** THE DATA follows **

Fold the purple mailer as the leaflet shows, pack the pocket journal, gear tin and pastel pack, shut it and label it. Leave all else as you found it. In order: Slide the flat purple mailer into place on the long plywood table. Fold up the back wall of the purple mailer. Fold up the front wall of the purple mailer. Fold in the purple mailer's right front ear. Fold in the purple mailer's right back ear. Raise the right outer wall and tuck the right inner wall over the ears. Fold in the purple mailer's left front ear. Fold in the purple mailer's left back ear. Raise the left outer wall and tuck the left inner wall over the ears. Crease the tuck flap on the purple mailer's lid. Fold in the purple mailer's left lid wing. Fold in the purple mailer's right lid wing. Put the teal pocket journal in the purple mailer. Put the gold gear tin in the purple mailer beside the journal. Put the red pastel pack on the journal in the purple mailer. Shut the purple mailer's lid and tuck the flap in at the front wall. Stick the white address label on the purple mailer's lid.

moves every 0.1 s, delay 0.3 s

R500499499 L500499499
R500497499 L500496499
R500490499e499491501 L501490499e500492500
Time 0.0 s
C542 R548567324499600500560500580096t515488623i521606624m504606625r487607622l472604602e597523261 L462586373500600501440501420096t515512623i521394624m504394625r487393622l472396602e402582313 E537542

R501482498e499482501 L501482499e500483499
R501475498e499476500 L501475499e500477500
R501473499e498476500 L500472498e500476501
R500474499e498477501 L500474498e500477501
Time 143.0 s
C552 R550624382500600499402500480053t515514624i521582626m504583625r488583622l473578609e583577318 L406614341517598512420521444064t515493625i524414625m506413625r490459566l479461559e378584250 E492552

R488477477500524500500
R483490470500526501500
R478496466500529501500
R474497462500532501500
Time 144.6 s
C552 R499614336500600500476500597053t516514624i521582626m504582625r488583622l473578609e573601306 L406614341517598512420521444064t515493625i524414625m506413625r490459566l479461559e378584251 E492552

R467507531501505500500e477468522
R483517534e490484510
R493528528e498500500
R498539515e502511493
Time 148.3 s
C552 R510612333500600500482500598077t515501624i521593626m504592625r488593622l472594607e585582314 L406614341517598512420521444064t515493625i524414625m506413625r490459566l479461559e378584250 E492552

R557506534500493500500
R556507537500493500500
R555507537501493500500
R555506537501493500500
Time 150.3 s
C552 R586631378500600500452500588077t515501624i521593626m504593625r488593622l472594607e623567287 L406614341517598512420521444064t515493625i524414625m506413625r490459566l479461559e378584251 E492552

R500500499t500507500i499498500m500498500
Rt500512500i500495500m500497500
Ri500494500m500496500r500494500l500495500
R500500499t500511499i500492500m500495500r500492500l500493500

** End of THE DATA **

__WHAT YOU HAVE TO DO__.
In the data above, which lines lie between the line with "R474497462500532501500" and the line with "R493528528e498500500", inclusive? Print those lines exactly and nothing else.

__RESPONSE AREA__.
R474497462500532501500
Time 144.6 s
C552 R499614336500600500476500597053t516514624i521582626m504582625r488583622l473578609e573601306 L406614341517598512420521444064t515493625i524414625m506413625r490459566l479461559e378584251 E492552

R467507531501505500500e477468522
R483517534e490484510
R493528528e498500500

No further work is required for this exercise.